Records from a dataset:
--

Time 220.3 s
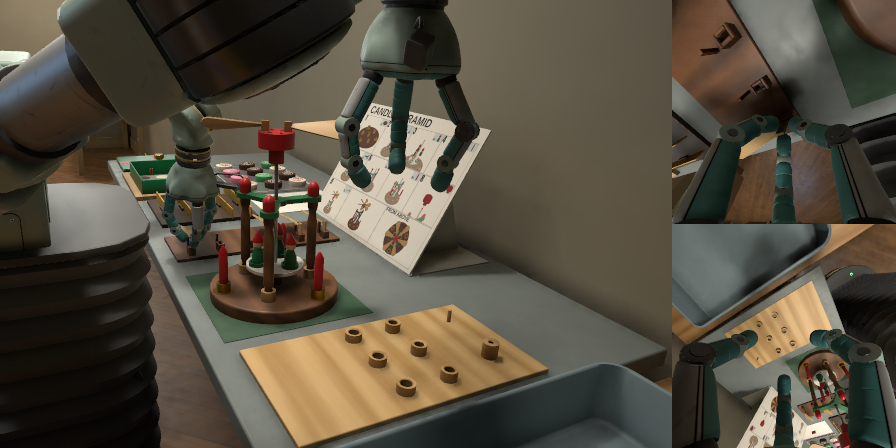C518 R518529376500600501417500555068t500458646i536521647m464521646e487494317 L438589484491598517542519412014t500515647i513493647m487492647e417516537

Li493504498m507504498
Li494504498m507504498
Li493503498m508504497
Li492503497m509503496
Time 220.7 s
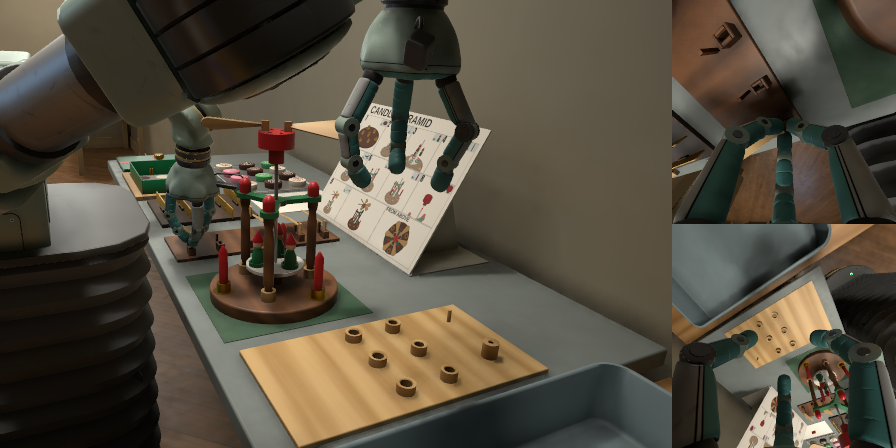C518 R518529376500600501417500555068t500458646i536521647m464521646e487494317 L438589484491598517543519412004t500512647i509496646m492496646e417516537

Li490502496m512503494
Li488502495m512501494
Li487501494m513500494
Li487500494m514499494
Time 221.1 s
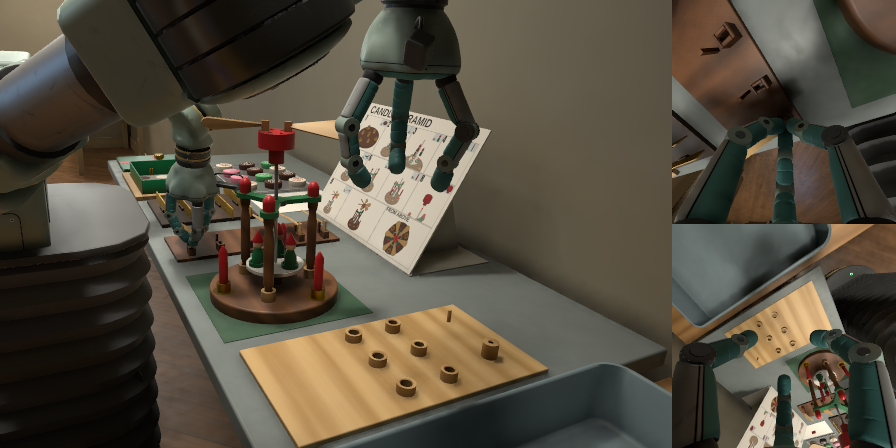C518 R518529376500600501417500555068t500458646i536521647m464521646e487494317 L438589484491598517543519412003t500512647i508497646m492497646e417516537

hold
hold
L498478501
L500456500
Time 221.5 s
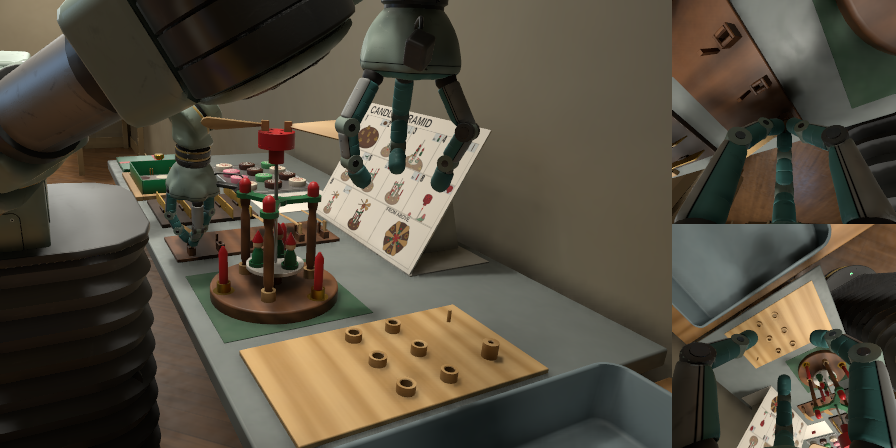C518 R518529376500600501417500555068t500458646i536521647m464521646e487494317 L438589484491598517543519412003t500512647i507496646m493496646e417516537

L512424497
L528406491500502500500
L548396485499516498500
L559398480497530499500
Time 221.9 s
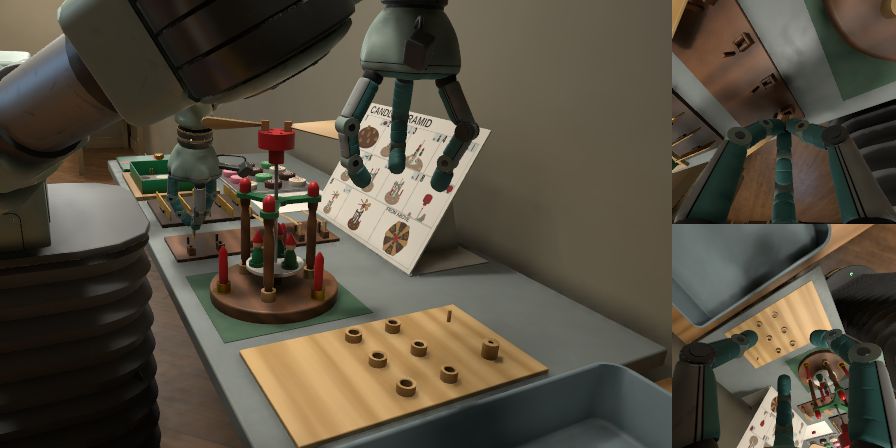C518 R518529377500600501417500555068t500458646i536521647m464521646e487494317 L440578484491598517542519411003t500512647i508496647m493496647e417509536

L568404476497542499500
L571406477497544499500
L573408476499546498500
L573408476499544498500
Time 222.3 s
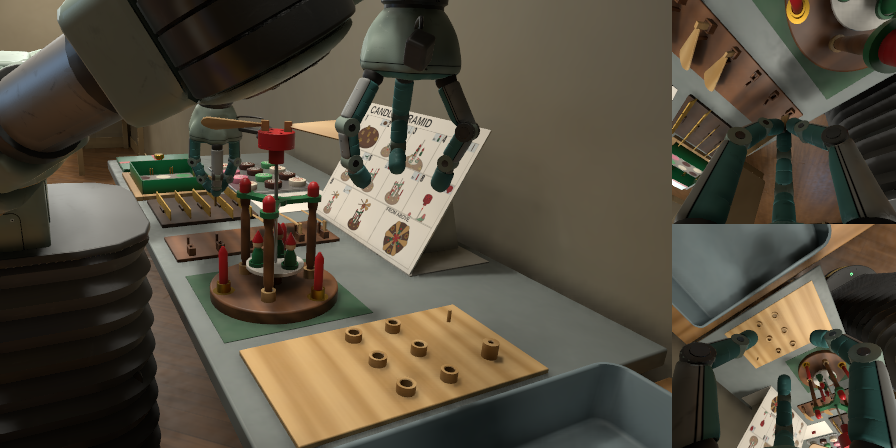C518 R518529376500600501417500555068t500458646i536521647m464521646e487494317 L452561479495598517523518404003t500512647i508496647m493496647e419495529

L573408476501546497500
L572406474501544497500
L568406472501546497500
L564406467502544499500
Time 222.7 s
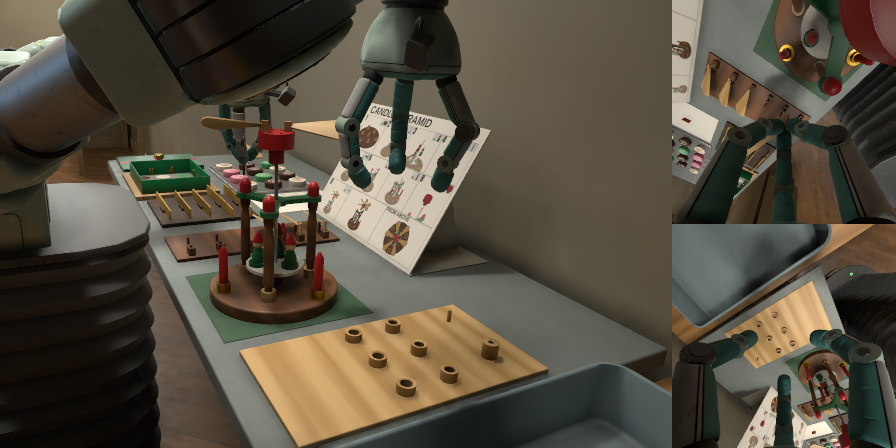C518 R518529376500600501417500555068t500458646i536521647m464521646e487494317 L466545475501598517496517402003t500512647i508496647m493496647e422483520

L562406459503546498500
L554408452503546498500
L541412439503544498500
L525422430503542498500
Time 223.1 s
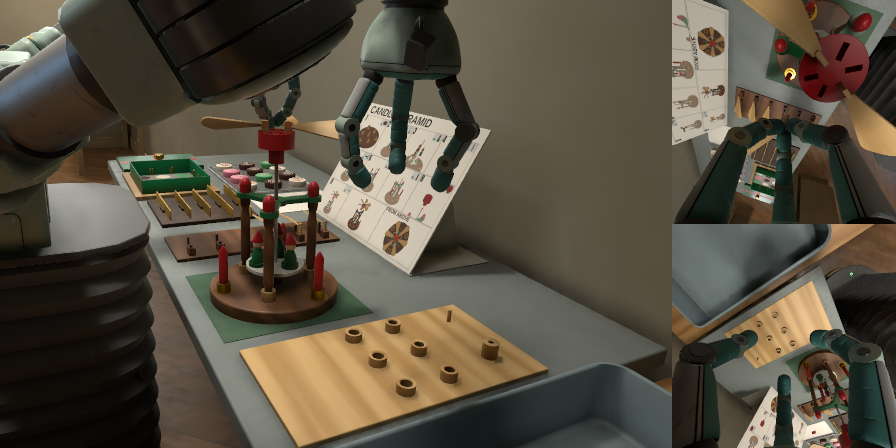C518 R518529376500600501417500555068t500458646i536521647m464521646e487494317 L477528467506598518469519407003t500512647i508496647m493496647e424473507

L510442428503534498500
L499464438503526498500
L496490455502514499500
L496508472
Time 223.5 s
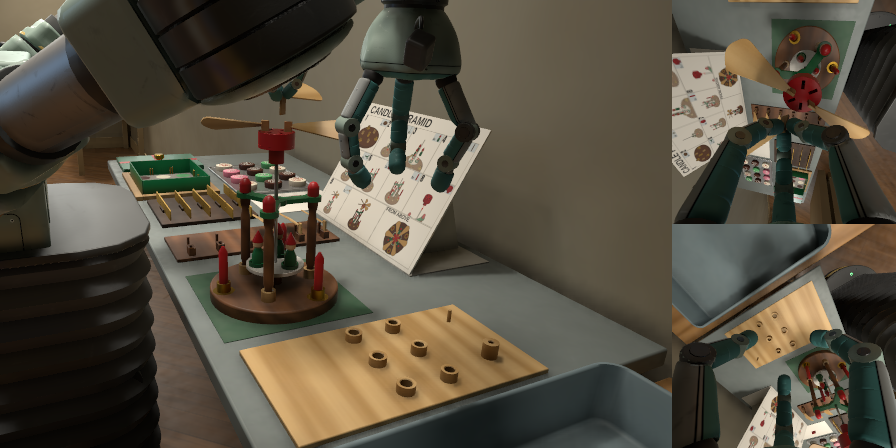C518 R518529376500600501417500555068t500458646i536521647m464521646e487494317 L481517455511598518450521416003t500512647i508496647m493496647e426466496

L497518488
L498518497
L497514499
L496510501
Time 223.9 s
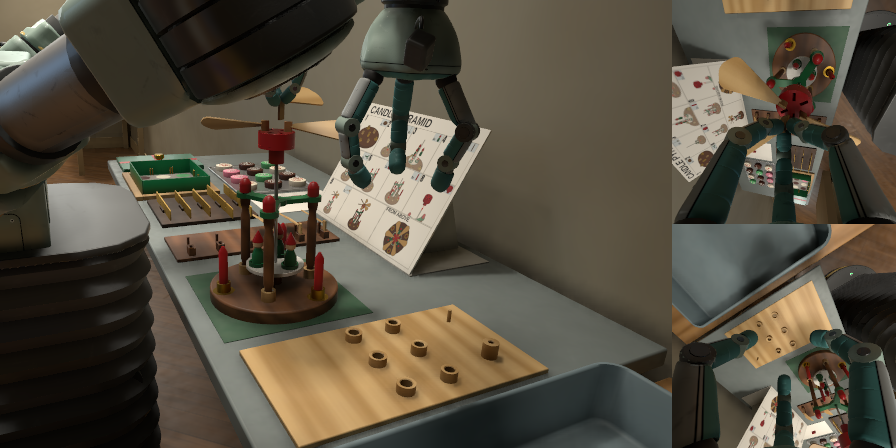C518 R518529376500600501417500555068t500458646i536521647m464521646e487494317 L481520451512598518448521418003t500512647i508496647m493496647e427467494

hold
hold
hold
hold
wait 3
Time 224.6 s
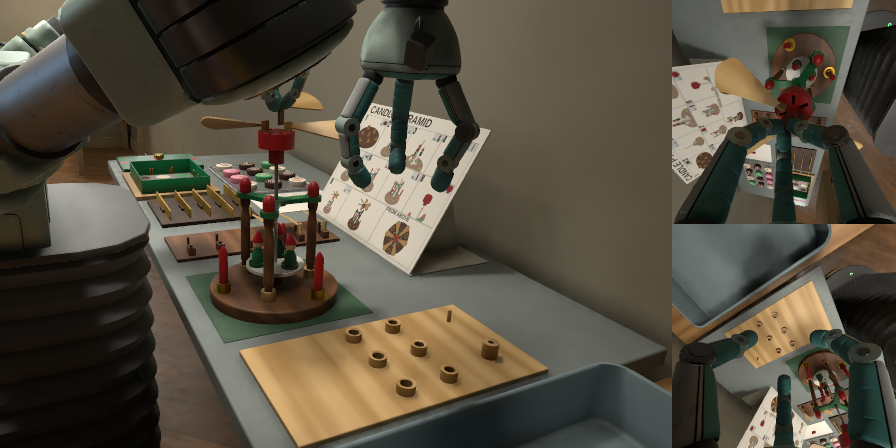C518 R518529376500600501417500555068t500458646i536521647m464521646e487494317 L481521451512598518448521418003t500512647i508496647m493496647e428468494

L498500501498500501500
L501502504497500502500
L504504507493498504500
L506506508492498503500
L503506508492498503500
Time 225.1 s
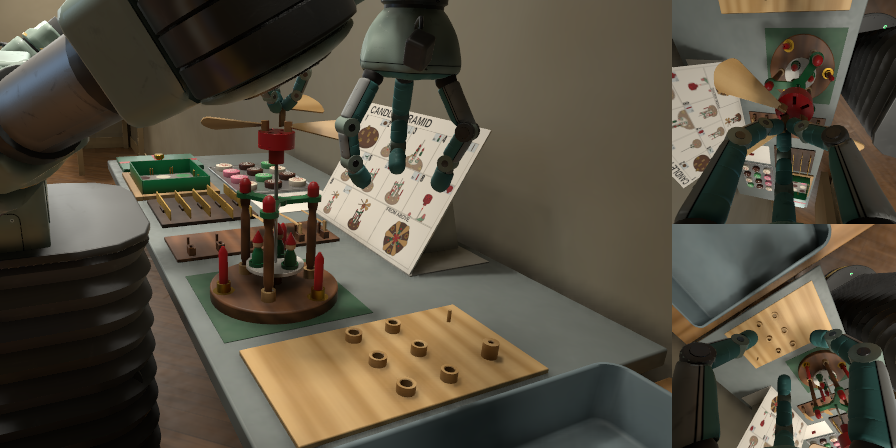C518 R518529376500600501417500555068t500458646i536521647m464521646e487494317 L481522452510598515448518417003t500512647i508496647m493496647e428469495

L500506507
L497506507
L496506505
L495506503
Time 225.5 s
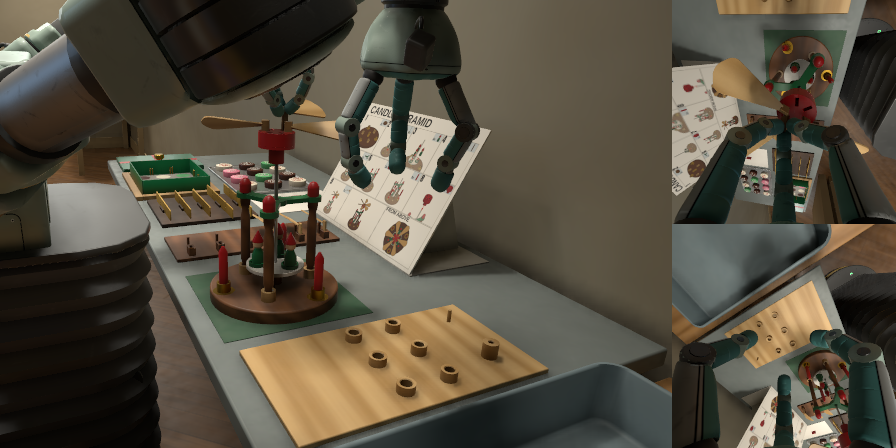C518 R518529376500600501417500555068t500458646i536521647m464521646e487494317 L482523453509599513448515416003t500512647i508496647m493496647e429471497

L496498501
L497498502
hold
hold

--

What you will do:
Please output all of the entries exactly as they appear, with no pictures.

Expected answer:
Time 220.3 s
C518 R518529376500600501417500555068t500458646i536521647m464521646e487494317 L438589484491598517542519412014t500515647i513493647m487492647e417516537

Li493504498m507504498
Li494504498m507504498
Li493503498m508504497
Li492503497m509503496
Time 220.7 s
C518 R518529376500600501417500555068t500458646i536521647m464521646e487494317 L438589484491598517543519412004t500512647i509496646m492496646e417516537

Li490502496m512503494
Li488502495m512501494
Li487501494m513500494
Li487500494m514499494
Time 221.1 s
C518 R518529376500600501417500555068t500458646i536521647m464521646e487494317 L438589484491598517543519412003t500512647i508497646m492497646e417516537

hold
hold
L498478501
L500456500
Time 221.5 s
C518 R518529376500600501417500555068t500458646i536521647m464521646e487494317 L438589484491598517543519412003t500512647i507496646m493496646e417516537

L512424497
L528406491500502500500
L548396485499516498500
L559398480497530499500
Time 221.9 s
C518 R518529377500600501417500555068t500458646i536521647m464521646e487494317 L440578484491598517542519411003t500512647i508496647m493496647e417509536

L568404476497542499500
L571406477497544499500
L573408476499546498500
L573408476499544498500
Time 222.3 s
C518 R518529376500600501417500555068t500458646i536521647m464521646e487494317 L452561479495598517523518404003t500512647i508496647m493496647e419495529

L573408476501546497500
L572406474501544497500
L568406472501546497500
L564406467502544499500
Time 222.7 s
C518 R518529376500600501417500555068t500458646i536521647m464521646e487494317 L466545475501598517496517402003t500512647i508496647m493496647e422483520

L562406459503546498500
L554408452503546498500
L541412439503544498500
L525422430503542498500
Time 223.1 s
C518 R518529376500600501417500555068t500458646i536521647m464521646e487494317 L477528467506598518469519407003t500512647i508496647m493496647e424473507

L510442428503534498500
L499464438503526498500
L496490455502514499500
L496508472
Time 223.5 s
C518 R518529376500600501417500555068t500458646i536521647m464521646e487494317 L481517455511598518450521416003t500512647i508496647m493496647e426466496

L497518488
L498518497
L497514499
L496510501
Time 223.9 s
C518 R518529376500600501417500555068t500458646i536521647m464521646e487494317 L481520451512598518448521418003t500512647i508496647m493496647e427467494

hold
hold
hold
hold
wait 3
Time 224.6 s
C518 R518529376500600501417500555068t500458646i536521647m464521646e487494317 L481521451512598518448521418003t500512647i508496647m493496647e428468494

L498500501498500501500
L501502504497500502500
L504504507493498504500
L506506508492498503500
L503506508492498503500
Time 225.1 s
C518 R518529376500600501417500555068t500458646i536521647m464521646e487494317 L481522452510598515448518417003t500512647i508496647m493496647e428469495

L500506507
L497506507
L496506505
L495506503
Time 225.5 s
C518 R518529376500600501417500555068t500458646i536521647m464521646e487494317 L482523453509599513448515416003t500512647i508496647m493496647e429471497

L496498501
L497498502
hold
hold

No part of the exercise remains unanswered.